DONALD TRUMP BENJAMIN NETANYAHU
Tra questi vi sono la Giordania e l'Egitto - Paesi che Trump vuole accolgano i palestinesi di Gaza - e l'Arabia Saudita, che potrebbe essere chiamata a pagare il conto. Anche gli alleati occidentali degli Stati Uniti e di Israele sono contrari all'idea. Alcuni - forse molti - palestinesi di Gaza potrebbero essere tentati di andarsene se ne avessero la possibilità. Ma anche se un milione se ne andasse, altri 1,2 milioni sarebbero ancora lì.
Presumibilmente gli Stati Uniti - i nuovi proprietari della “Riviera del Medio Oriente” di Trump - dovrebbero usare la forza per rimuoverli. Dopo il catastrofico intervento americano in Iraq nel 2003, questo sarebbe profondamente impopolare negli Stati Uniti.
Sarebbe la fine definitiva di ogni residua speranza che una soluzione a due Stati sia possibile. Ovvero l'aspirazione di porre fine a un conflitto vecchio di oltre un secolo con la creazione di una Palestina indipendente accanto a Israele.
Il governo Netanyahu è fermamente contrario all'idea e, dopo anni di colloqui di pace falliti, “due Stati per due popoli” è diventato uno slogan vuoto. Ma è stato un asse portante della politica estera degli Stati Uniti fin dai primi anni Novanta.
Il piano Trump violerebbe anche il diritto internazionale. Le affermazioni dell'America, già poco credibili, di credere in un ordine internazionale basato su regole, si dissolverebbero.
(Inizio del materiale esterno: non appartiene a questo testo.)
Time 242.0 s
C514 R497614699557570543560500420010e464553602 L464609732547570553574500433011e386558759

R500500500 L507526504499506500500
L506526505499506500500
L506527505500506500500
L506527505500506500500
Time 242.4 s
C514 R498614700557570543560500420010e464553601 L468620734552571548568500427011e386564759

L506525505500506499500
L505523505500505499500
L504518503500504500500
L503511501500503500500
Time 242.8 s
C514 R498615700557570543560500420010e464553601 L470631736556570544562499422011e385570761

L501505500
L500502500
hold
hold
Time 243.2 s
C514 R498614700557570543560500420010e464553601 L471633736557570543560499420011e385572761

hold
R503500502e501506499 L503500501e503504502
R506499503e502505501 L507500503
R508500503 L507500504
Le ambizioni territoriali della Russia in Ucraina e della Cina a Taiwan subirebbero un'accelerazione.
Cosa significherà per la regione?
Perché preoccuparsi di tutto questo se non sta per accadere - almeno non nel modo in cui Trump ha annunciato a Washington, osservato da un Benjamin Netanyahu sorridente e chiaramente soddisfatto?
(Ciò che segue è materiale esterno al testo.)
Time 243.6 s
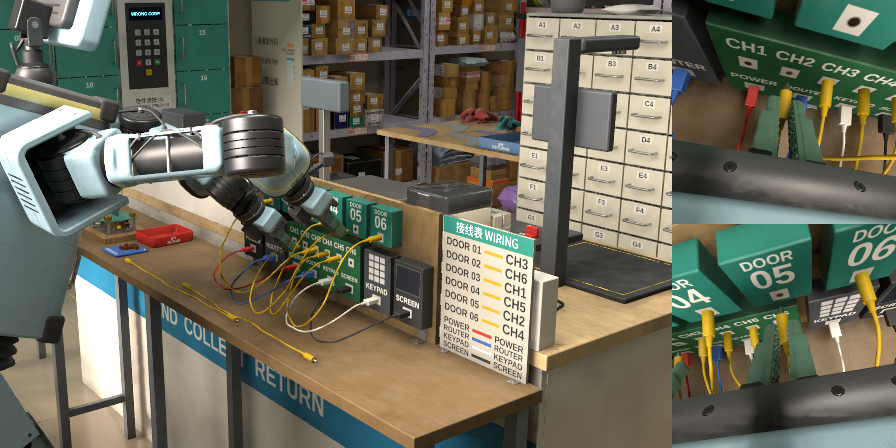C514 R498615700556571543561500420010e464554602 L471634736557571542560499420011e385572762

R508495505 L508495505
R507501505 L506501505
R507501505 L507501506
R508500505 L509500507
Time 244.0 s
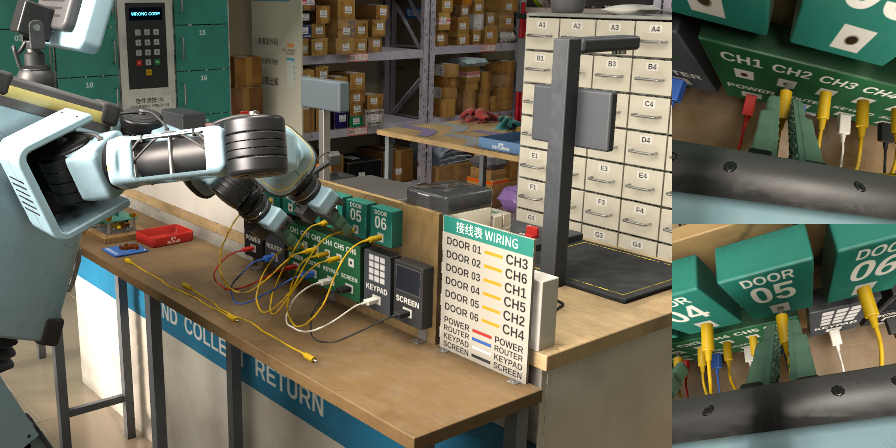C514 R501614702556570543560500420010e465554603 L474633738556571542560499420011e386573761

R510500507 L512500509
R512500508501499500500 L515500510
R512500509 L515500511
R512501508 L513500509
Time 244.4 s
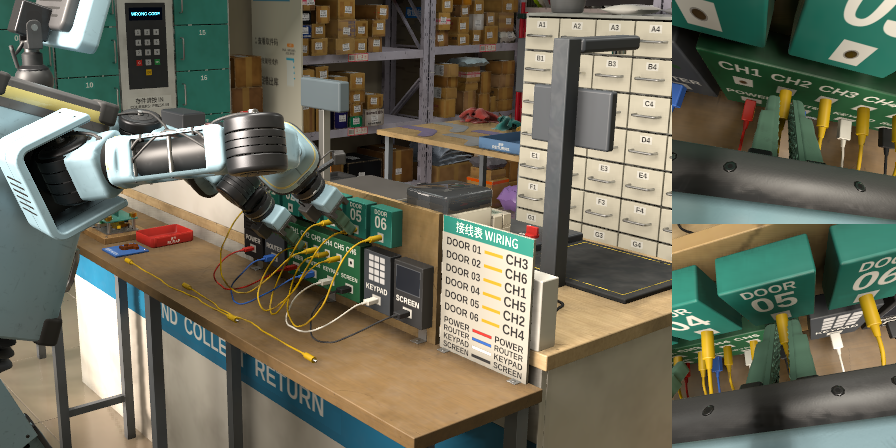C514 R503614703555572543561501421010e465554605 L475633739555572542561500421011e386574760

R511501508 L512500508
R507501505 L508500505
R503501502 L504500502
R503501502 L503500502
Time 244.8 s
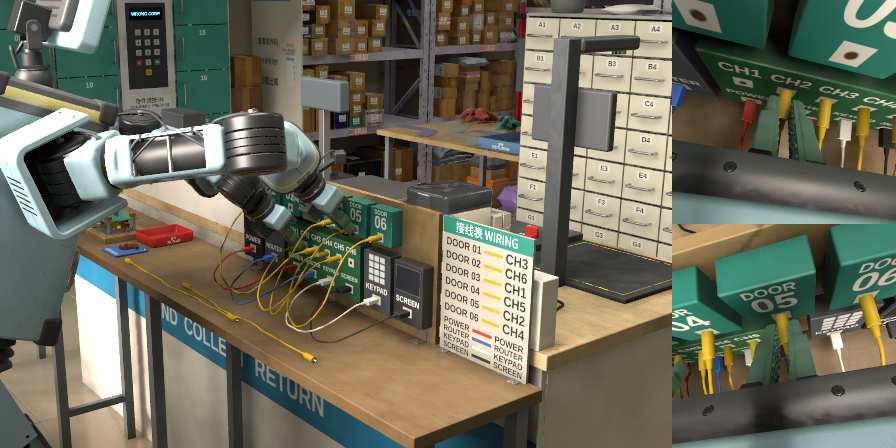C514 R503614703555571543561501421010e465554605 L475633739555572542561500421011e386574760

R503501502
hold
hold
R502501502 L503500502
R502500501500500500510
La risposta è che le osservazioni di Trump, per quanto stravaganti, avranno delle conseguenze. È il Presidente degli Stati Uniti, l'uomo più potente del mondo, non più un conduttore di reality e una speranza politica che cerca di conquistare i titoli dei giornali.
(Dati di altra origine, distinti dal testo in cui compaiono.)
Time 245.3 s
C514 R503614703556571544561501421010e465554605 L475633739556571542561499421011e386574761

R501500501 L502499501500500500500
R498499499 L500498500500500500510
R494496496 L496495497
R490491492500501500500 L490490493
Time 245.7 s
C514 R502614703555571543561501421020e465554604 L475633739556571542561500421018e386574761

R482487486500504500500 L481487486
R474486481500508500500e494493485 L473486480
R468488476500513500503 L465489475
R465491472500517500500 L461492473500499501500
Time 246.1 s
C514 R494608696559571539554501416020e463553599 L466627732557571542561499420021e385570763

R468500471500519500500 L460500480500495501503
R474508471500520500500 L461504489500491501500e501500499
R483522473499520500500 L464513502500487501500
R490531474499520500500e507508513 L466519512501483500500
A breve termine, lo sconvolgimento causato da questo annuncio sorprendente potrebbe indebolire il fragile cessate il fuoco a Gaza. Una fonte araba di alto livello mi ha detto che potrebbe essere la sua “campana a morto”.
L'assenza di un piano per la futura governance di Gaza è già una linea di faglia nell'accordo. Ora Trump ne ha fornito uno e, anche se non si concretizzerà, questo fa pressione sulle menti di palestinesi e israeliani.
[…]
benjamin netanyahu donald trump foto lapresse. 2
Quale potrebbe essere la motivazione di Trump?
Il fatto che Trump dica qualcosa non lo rende vero o certo. Le sue affermazioni sono spesso più simili alle mosse di apertura di una trattativa immobiliare che a espressioni della politica consolidata degli Stati Uniti.
Forse Trump sta creando un po' di confusione mentre lavora a un altro piano. Si dice che desideri il premio Nobel per la pace. […]
Mentre il mondo stava digerendo il suo annuncio su Gaza, ha postato sulla sua piattaforma Truth Social il desiderio di un “accordo di pace nucleare verificato” con l'Iran.
Il regime iraniano nega di volere le armi nucleari, ma c'è stato un dibattito aperto a Teheran sul fatto che il regime sia ormai così minacciato da aver bisogno di un deterrente definitivo.
Per molti anni Netanyahu ha voluto che gli Stati Uniti, con l'aiuto di Israele, distruggessero i siti nucleari iraniani. Un accordo con l'Iran non ha mai fatto parte del suo piano.
benjamin netanyahu donald trump foto lapresse
Durante il primo mandato di Trump, Netanyahu ha condotto una lunga campagna di successo per convincerlo a ritirare gli Stati Uniti dall'accordo nucleare firmato dall'amministrazione di Barack Obama con l'Iran. Se Trump voleva dare alla destra dura israeliana qualcosa che la rendesse felice mentre faceva delle avances agli iraniani, ci è riuscito. Ma ha anche creato incertezza e ha aumentato l'instabilità nella regione più turbolenta del mondo.